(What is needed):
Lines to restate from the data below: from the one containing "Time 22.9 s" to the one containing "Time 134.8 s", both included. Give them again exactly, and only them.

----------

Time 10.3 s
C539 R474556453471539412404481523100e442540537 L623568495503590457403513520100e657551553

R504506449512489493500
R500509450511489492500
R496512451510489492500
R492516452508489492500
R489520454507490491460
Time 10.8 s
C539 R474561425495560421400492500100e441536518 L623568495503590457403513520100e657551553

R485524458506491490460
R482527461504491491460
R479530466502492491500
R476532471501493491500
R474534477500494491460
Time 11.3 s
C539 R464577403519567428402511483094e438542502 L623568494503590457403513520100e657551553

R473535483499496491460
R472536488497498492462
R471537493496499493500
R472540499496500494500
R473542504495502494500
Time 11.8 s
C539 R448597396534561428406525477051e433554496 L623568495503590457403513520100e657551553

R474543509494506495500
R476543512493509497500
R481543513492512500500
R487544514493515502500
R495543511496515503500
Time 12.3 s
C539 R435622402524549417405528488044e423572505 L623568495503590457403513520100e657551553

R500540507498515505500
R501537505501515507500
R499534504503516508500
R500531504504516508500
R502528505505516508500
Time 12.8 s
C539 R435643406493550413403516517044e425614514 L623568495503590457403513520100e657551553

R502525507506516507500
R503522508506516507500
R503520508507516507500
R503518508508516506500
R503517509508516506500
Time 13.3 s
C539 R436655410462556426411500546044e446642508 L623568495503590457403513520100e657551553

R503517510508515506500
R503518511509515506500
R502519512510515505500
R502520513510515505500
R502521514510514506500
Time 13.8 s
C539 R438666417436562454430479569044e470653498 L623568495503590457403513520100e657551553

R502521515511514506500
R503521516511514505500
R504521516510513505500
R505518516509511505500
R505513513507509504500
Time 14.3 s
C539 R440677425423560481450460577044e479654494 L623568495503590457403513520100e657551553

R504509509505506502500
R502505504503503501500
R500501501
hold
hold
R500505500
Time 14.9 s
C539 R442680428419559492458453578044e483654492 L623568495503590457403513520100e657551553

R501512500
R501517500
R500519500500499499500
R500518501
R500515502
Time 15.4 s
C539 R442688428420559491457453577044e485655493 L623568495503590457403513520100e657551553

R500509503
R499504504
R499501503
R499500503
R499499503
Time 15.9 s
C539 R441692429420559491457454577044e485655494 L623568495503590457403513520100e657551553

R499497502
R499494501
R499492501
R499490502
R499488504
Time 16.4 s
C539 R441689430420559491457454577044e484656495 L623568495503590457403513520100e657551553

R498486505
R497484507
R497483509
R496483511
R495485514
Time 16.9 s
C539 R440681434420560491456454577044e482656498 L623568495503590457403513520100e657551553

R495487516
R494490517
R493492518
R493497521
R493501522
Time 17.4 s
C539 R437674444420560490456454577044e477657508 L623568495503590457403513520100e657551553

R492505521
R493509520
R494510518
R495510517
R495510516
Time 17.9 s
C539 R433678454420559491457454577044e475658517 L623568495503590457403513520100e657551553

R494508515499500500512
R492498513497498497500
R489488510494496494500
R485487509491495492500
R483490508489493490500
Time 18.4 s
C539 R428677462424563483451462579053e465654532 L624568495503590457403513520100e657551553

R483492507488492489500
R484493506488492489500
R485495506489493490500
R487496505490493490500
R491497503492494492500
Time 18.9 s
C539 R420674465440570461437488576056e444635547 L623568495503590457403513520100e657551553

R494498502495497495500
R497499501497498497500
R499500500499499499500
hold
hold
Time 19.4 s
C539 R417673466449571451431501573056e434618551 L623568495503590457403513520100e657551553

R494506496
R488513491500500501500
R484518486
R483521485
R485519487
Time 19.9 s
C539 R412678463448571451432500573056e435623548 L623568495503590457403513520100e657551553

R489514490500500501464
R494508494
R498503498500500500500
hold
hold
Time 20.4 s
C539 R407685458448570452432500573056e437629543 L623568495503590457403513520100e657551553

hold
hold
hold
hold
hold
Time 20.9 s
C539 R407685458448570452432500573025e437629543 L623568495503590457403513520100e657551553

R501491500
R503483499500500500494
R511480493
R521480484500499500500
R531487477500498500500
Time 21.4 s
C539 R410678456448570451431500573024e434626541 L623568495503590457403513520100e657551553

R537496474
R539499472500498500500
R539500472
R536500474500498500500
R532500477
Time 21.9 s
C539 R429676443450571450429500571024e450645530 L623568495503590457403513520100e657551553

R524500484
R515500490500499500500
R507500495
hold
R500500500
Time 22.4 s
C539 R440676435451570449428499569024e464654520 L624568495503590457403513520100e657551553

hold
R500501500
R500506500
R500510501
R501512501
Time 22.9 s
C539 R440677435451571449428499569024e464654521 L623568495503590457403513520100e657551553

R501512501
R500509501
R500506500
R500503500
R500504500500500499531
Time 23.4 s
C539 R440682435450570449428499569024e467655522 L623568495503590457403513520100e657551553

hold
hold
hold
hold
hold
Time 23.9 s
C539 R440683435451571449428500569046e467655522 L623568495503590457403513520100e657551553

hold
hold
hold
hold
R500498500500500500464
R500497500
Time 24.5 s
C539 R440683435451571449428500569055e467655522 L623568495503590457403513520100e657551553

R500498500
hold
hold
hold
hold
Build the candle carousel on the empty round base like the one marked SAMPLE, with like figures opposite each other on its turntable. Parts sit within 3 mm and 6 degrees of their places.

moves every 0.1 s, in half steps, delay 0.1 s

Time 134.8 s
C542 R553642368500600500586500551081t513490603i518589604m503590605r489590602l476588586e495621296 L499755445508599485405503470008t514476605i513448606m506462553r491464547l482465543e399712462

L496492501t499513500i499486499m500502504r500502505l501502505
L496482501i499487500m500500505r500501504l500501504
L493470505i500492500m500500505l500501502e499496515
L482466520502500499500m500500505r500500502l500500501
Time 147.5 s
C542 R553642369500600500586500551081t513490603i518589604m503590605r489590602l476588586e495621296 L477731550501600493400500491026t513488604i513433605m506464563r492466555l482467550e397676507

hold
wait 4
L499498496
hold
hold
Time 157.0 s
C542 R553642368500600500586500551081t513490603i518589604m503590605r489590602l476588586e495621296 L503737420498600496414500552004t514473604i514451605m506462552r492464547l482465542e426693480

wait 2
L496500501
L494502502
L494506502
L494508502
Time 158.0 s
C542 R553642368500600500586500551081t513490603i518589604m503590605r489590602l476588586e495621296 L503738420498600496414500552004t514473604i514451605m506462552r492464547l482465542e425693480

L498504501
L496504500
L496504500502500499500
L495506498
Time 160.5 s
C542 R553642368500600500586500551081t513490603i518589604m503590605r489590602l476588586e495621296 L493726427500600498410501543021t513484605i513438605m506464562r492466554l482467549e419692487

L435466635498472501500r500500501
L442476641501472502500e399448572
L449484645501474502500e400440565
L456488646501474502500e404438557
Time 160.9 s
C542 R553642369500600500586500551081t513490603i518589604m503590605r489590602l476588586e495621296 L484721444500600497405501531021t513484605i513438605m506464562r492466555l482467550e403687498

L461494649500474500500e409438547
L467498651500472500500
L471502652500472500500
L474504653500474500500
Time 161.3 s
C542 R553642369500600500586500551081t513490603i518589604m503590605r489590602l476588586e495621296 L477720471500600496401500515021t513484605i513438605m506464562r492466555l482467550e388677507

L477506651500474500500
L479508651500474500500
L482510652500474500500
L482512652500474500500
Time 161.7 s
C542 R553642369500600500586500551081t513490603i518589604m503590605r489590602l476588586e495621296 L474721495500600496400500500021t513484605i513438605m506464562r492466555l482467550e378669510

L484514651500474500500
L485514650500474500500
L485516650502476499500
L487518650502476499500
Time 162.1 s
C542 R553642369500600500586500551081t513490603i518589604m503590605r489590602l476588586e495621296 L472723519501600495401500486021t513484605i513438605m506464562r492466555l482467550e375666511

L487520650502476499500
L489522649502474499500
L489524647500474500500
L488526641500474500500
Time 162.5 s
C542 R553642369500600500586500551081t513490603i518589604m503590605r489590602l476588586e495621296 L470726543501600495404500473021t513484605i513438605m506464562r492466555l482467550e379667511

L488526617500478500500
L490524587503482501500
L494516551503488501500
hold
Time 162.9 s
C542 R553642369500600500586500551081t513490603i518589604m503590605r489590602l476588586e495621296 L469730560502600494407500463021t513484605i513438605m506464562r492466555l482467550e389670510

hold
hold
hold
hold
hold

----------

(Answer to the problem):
Time 22.9 s
C539 R440677435451571449428499569024e464654521 L623568495503590457403513520100e657551553

R501512501
R500509501
R500506500
R500503500
R500504500500500499531
Time 23.4 s
C539 R440682435450570449428499569024e467655522 L623568495503590457403513520100e657551553

hold
hold
hold
hold
hold
Time 23.9 s
C539 R440683435451571449428500569046e467655522 L623568495503590457403513520100e657551553

hold
hold
hold
hold
R500498500500500500464
R500497500
Time 24.5 s
C539 R440683435451571449428500569055e467655522 L623568495503590457403513520100e657551553

R500498500
hold
hold
hold
hold
Build the candle carousel on the empty round base like the one marked SAMPLE, with like figures opposite each other on its turntable. Parts sit within 3 mm and 6 degrees of their places.

moves every 0.1 s, in half steps, delay 0.1 s

Time 134.8 s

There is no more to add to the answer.